Fetterman fires back at Tucker Carlson over tattoo insults

Pennsylvania Lt. Gov. John Fetterman, the Democratic nominee for Senate, on Sunday fired back at Fox News host Tucker Carlson over comments mocking his tattoos during a show earlier this month.

“All your stupid little fake tattoos, it’s a costume, of course. Duh, it’s not real,” Carlson said of Fetterman during his show’s opening monologue on Sept. 7, when he portrayed Fetterman as weak on fighting crime.

Fetterman, in an op-ed for NBC News, called the monologue “unhinged” and explained how the nine tattoos on his right forearm indicate the dates when someone died violently in Braddock, Pa., while Fetterman served as mayor.

“Gun violence and violent crime might be a joke to someone like Carlson, but they are very real to people in towns like Braddock,” Fetterman wrote.

“My decision to mark these deaths with tattoos was inspired in part by their permanence — the fact that these people, their stories and my town will be with me forever,” he added.
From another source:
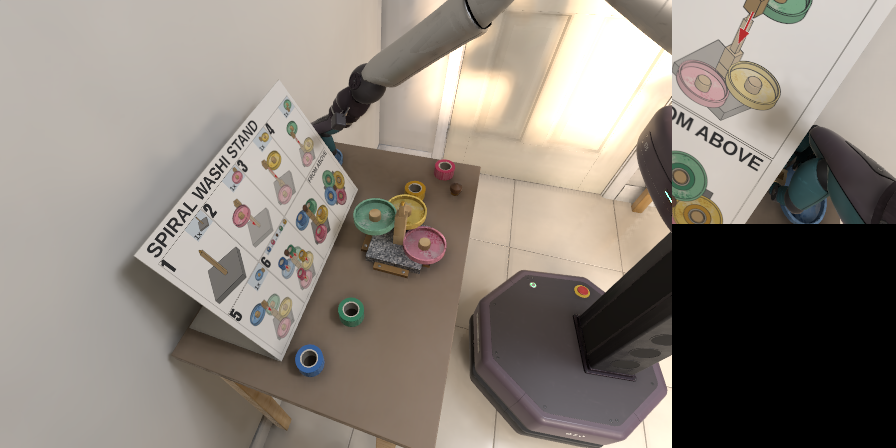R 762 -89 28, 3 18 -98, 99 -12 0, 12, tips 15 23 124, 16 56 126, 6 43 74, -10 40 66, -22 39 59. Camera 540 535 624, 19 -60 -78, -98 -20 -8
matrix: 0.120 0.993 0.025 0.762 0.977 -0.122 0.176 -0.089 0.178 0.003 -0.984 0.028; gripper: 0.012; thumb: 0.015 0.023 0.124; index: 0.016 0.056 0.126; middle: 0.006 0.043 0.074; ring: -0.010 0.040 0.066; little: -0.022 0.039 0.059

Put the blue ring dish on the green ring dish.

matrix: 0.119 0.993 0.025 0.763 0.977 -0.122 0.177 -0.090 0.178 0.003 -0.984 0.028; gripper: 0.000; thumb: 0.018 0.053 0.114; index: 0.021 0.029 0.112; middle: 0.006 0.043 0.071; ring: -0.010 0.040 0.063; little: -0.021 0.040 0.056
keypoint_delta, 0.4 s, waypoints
Fetterman is hoping to flip Pennsylvania’s Senate seat this November as incumbent Sen. Pat Toomey (R) retires. Fetterman faces Republican nominee Mehmet Oz in what is expected to be a close race, although polling generally indicates Fetterman has a slight edge.
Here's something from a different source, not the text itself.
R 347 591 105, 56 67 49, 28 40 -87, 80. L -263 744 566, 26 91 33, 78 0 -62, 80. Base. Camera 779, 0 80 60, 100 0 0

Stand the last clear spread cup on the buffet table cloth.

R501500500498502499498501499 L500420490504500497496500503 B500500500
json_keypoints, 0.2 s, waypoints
In the op-ed, Fetterman detailed some of the victims’ stories represented by his tattoos, including a man who was shot dead while delivering pizzas and a 23-month-old girl who was found dead after her father sexually assaulted her.

Fetterman said gun violence in the town is what drove him to run for mayor. He also tattooed “15104,” Braddock’s ZIP code, on his left arm.

“I get that etching art permanently onto your body isn’t how most politicians would express their connection to their communities,” he wrote. “But I didn’t care about what anyone else thought. It felt right to me.”

Fetterman’s unconventional style goes beyond his tattoos. The Pennsylvania Democrat is also known to wear hoodies and shorts during campaign events, rather than a suit and tie.

Carlson in the Sept. 7 monologue also took aim at the fashion choices.

“By the way, only rich kids wear hoodies to political events,” Carlson said. “‘Oh I’m a working man, I’m wearing a hoodie.’ No working man actually wears a hoodie to a political event.”

The Hill has reached out to a Fox News spokesperson for comment.

Fetterman also took aim at Oz in the article for NBC, saying the celebrity doctor was at the time “peddling miracle cures” and living in a New Jersey mansion, criticisms the Fetterman campaign has frequently lobbed in the general election race.

“I’m the only candidate in this race who has fought violent crime and won,” Fetterman wrote.